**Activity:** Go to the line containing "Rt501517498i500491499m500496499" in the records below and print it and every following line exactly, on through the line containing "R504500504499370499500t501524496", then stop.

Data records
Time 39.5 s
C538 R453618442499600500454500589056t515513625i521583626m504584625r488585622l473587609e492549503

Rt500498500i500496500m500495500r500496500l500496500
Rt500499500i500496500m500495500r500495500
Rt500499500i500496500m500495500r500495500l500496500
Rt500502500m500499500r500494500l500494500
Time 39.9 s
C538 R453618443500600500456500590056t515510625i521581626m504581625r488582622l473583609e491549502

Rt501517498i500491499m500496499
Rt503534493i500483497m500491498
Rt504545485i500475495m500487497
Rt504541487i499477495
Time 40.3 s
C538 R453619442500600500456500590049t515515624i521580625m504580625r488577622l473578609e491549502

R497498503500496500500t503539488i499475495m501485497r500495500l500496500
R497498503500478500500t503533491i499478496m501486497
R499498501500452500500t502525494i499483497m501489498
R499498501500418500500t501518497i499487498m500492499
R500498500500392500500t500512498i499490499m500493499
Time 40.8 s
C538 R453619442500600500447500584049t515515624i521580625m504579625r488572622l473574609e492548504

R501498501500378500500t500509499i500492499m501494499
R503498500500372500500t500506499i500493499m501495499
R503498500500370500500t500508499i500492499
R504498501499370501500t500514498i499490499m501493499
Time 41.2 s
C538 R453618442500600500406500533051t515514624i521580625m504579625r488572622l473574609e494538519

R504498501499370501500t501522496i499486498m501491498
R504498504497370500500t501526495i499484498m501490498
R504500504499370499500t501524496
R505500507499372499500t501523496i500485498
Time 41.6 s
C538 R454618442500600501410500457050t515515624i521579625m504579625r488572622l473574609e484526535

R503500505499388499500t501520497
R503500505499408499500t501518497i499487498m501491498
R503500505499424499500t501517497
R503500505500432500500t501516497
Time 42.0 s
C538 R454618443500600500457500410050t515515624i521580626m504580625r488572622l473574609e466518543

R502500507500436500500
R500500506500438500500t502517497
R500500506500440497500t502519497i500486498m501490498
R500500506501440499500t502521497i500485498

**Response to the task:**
Rt501517498i500491499m500496499
Rt503534493i500483497m500491498
Rt504545485i500475495m500487497
Rt504541487i499477495
Time 40.3 s
C538 R453619442500600500456500590049t515515624i521580625m504580625r488577622l473578609e491549502

R497498503500496500500t503539488i499475495m501485497r500495500l500496500
R497498503500478500500t503533491i499478496m501486497
R499498501500452500500t502525494i499483497m501489498
R499498501500418500500t501518497i499487498m500492499
R500498500500392500500t500512498i499490499m500493499
Time 40.8 s
C538 R453619442500600500447500584049t515515624i521580625m504579625r488572622l473574609e492548504

R501498501500378500500t500509499i500492499m501494499
R503498500500372500500t500506499i500493499m501495499
R503498500500370500500t500508499i500492499
R504498501499370501500t500514498i499490499m501493499
Time 41.2 s
C538 R453618442500600500406500533051t515514624i521580625m504579625r488572622l473574609e494538519

R504498501499370501500t501522496i499486498m501491498
R504498504497370500500t501526495i499484498m501490498
R504500504499370499500t501524496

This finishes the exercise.